Глеб готовил стол, потом все садились вокруг газеты и кто что хотел, тот то и ел, демократия распространялась даже на Маринку: она ела, например, помидоры, огурцы, колбасу, а вот яйца и плавленый сыр ни за какие деньги не уговоришь ее есть. Сережка пил пиво, а Глеб с Витей — пиво и вино. Иногда Глеб брал с собой «девок», как он их называл.
— Перспектива нужна, — говорил он, усмехаясь. — Антураж…
А однажды спросил:
— Хочешь, невесту покажу? Жениться решил…
— Любишь, что ли?
— Спрашиваешь!
Звали ее Варя, Варюхой называл ее Глеб. Она была совсем девочка, смотрела на Глеба: «Хоть в окно, хоть в воду — приказывай!» — такое было выражение в ее глазах. Он говорил ей: принеси туфли, — она приносила. Сними с меня пиджак, — снимала. Подай стакан, — подавала.
А если ему ничего не нужно было, он делал жест — и она полностью переключалась на Маринку, которую любила искренне. Она была беззащитна и наивна, и это, видимо, обезоруживало Глеба — он не грубил ей, не оскорблял ее, как делал это с другими, но и не особенно, в общем, церемонился с ней.
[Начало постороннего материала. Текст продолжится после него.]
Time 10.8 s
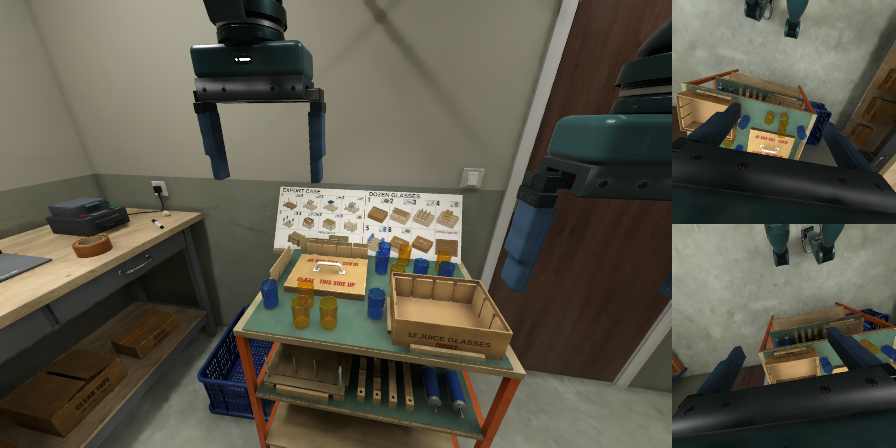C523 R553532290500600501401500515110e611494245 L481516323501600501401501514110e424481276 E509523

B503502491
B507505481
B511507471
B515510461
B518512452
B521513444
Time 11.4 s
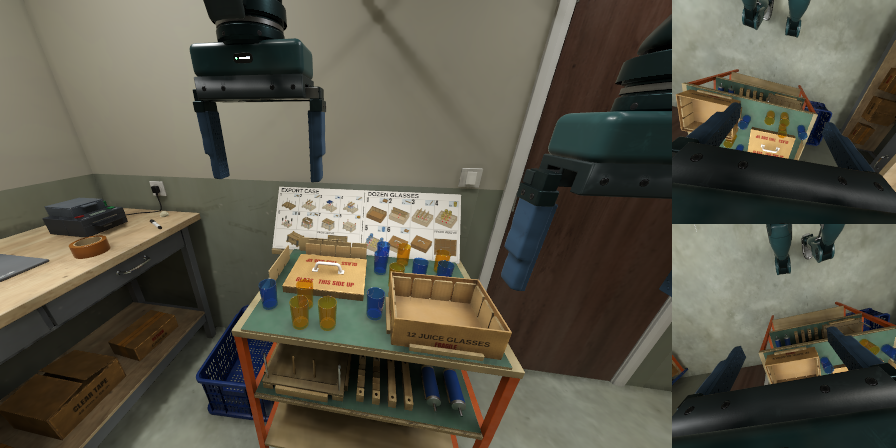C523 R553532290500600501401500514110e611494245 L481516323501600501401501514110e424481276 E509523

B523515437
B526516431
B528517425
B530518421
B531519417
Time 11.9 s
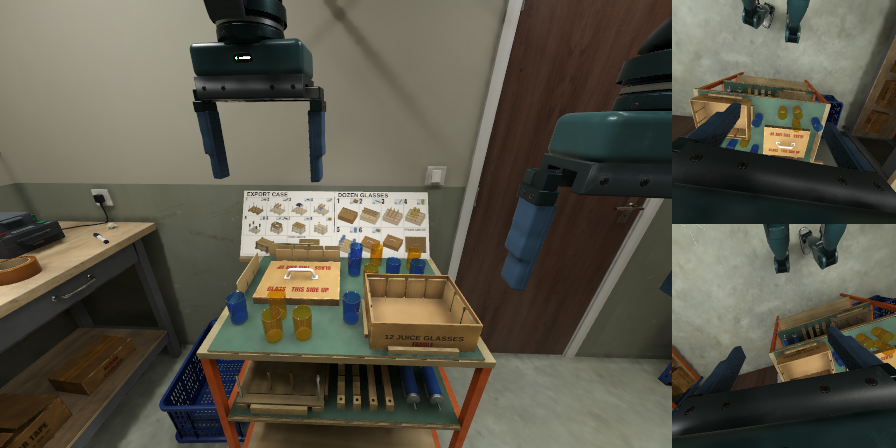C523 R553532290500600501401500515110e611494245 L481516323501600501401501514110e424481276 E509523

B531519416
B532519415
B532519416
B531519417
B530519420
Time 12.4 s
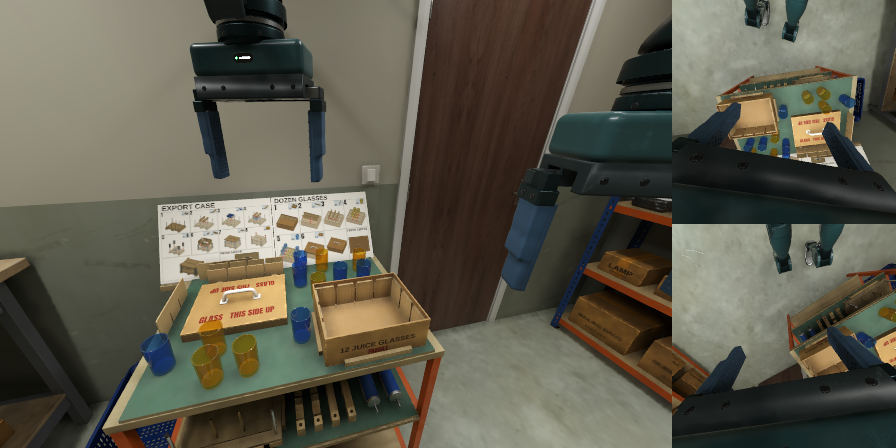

А Витя смотрел на Варюху и думал — безотчетно — о Люде, о том, что хорошо было бы, если бы сейчас вот здесь, вместе с ними, вместе с Маринкой, сидела Людмила, что-нибудь сказала, улыбнулась, засмеялась, как умеет смеяться только она одна…
Так складывалась жизнь, что опять, в который уже раз, они были не вместе, она осталась в Москве — работать и поступать в институт, а он сразу после сессии — два месяца назад — уехал со студенческим отрядом в Тюменскую область на лесосплав. Теперь, возвращаясь в Москву, на неделю, что осталась до начала учебы, заехал домой.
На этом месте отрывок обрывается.